In fact, that's exactly what's giving me problems right now. My browserify task breaks due to the NoYieldInGenerator error in parsing. The dependency (esprima parser) has been patched upstream, but now that has to make its way into 4 dependencies inside browserify, and then browserify has to update itself. My alternative is to make 5 forks just to solve this. :/

It would have been great if they all used a single shared lib, and even better if I could manually override dependency versions of my dependencies.


I wonder why Mozilla didnt/couldnt jump in the ship and propose a viable alternative to node/V8,I know there is a node/spidermonkey project somewhere but it isnt maintained.

V8 api changes made a lot of binary modules break and it will happen again,so it is a problem on the long run.Of course NodeJS team cant maintain V8.

But please dont throw that problem under the carpet,It's a real issue.

> Google maintaining V8 is one of the big reasons why Node has been successful.

Sure,but it doesnt guarantee Nodejs survival on the long run.Look, nodejs is an awesome project,i'm not here to question that fact.I use nodejs everyday I love it.I just cant trust Google on anything on the long run.

Do V8 team consult with nodejs team,listen to their suggestion ? (that a question).Is it a bidirectional relationship or a unilateral one?


There exists "gjs" and "js" ("smjs" in Debian), both of which are being maintained.


TJ (the node lead) has suggested, fairly recently that making it easy to use other engine is something he is open to, at a node.js on the road event he mentioned that in his ideas for study so the line.


As far as I understand it the problem _is_ with Node -- specifically module.js [0] which is what defines require() and its recursive lookup behavior.

[0] https://github.com/joyent/node/blob/master/lib/module.js


The title looks exaggerated.
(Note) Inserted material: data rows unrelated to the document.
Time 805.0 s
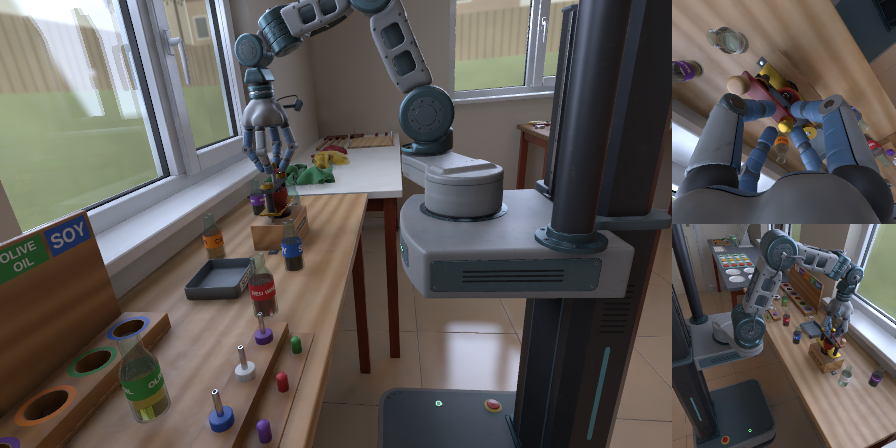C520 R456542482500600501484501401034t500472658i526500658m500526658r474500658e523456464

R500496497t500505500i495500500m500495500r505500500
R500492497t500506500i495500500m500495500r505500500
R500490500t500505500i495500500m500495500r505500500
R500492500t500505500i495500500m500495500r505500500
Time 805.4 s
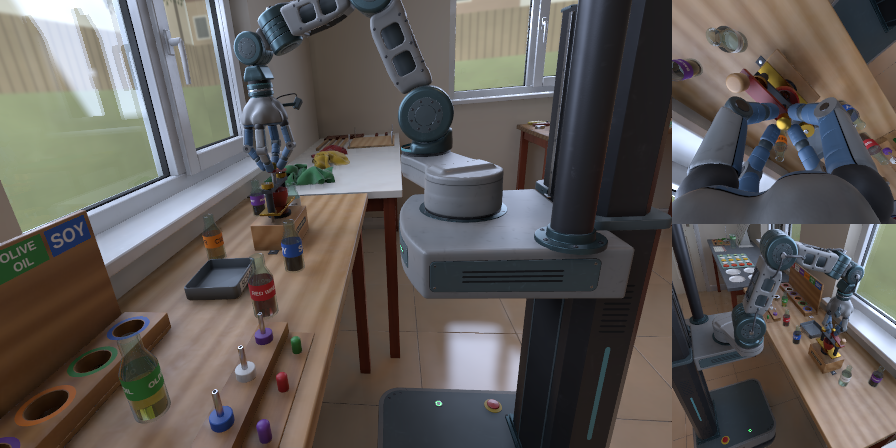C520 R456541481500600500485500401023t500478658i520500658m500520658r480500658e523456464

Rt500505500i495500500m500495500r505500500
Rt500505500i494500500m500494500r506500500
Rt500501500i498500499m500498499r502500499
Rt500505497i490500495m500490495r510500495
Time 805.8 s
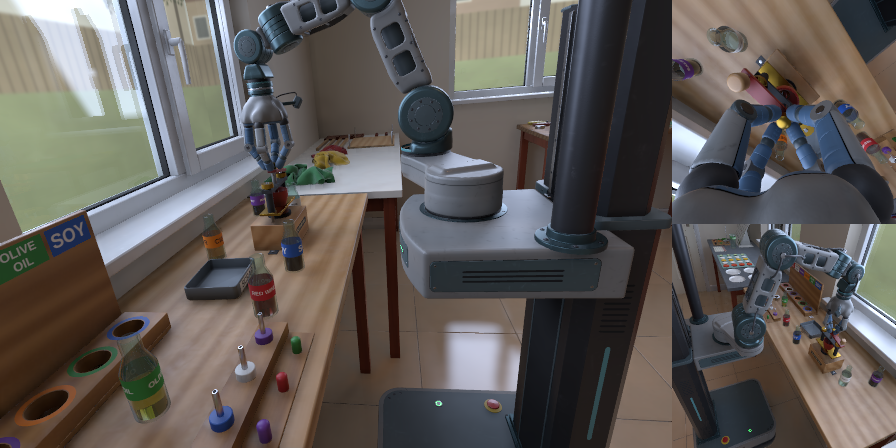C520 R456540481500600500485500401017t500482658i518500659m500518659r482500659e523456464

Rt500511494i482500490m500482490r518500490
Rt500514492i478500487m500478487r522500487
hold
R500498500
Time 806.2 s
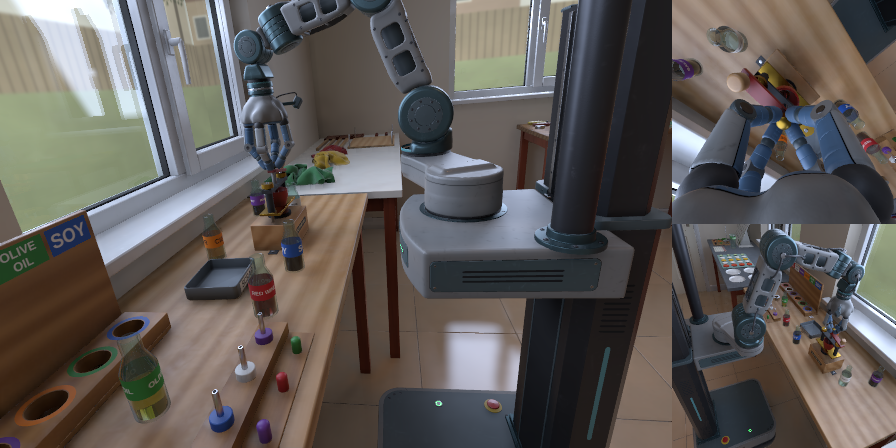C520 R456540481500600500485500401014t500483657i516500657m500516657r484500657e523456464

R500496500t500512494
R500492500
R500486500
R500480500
I thought NodeJS cannot just run on Windows anymore. It's not the case though, it does - it's just it creates folders that are nested.


Totally. This is actually a trivially solvable problem (I've been working on a meta package manager compatible with npm, bower and component).
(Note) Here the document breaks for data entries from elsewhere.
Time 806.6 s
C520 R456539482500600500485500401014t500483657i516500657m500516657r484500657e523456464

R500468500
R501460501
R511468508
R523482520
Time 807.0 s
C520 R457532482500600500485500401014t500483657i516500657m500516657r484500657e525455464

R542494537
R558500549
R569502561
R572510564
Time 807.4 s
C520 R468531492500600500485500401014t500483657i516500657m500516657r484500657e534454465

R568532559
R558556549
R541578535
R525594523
The strategy I took with node_modules/, components/ and bower_modules/ was to just follow whatever folder structure it found as far as necessary and look for manifest files (package.json, bower.json and component.json) and register modules at the path of wherever one of those three file types is found. This approach allows any folder organization whatsoever. This information was then saved to a key-value store and the store is only updated when the mtime of the folder changes. This makes startup relatively fast since folders are only re-indexed if something has genuinely changed.
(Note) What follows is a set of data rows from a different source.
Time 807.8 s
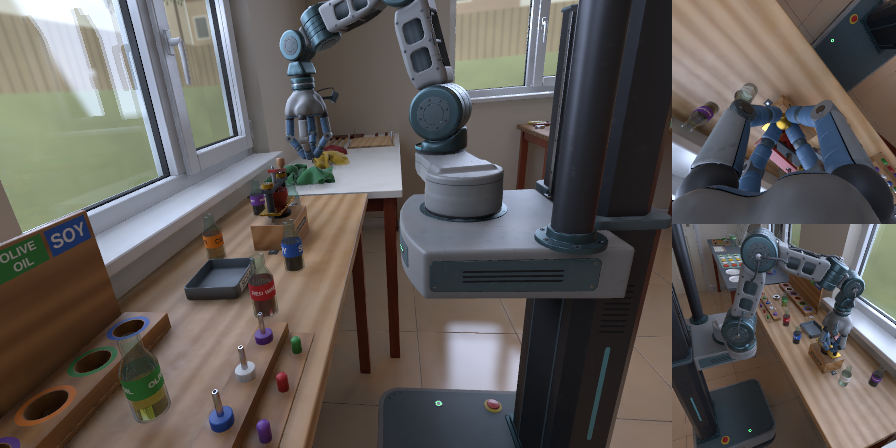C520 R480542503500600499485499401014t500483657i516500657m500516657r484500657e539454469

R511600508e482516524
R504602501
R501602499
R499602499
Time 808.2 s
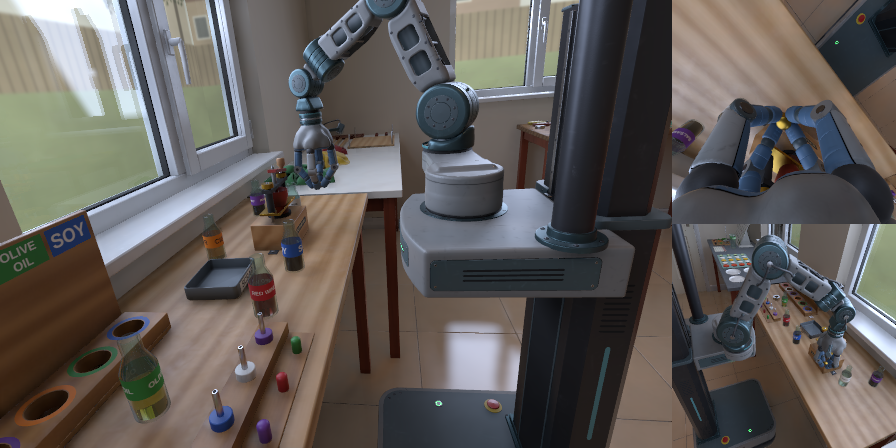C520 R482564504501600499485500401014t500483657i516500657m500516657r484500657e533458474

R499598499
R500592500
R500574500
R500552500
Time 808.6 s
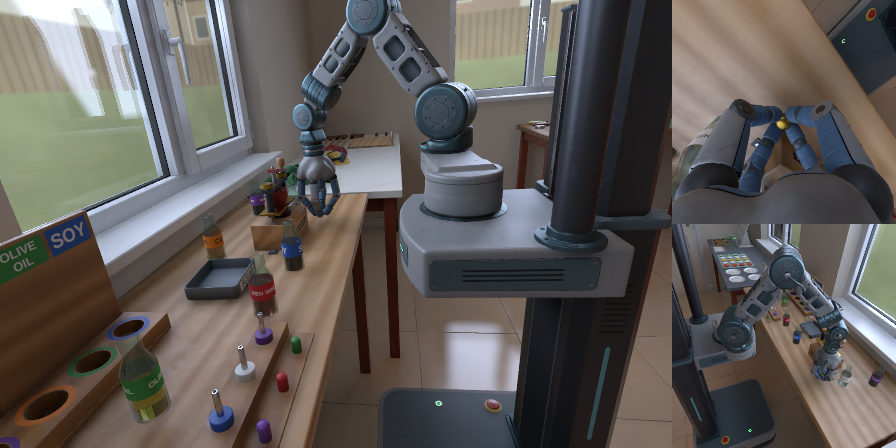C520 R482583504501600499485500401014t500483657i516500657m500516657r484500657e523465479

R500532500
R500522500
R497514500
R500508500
Writing an algorithm that is dependent on the folder structure to me is a fundamentally bad idea most of the time, especially when you have a manifest file that better identifies a module. Additionally, for modules with semver ranges or installed from unusual locations (i.e. URIs: git:// git+ssh://, https://, etc.), you can write an additional metadata file with install information and version locking information (like gemfile.lock)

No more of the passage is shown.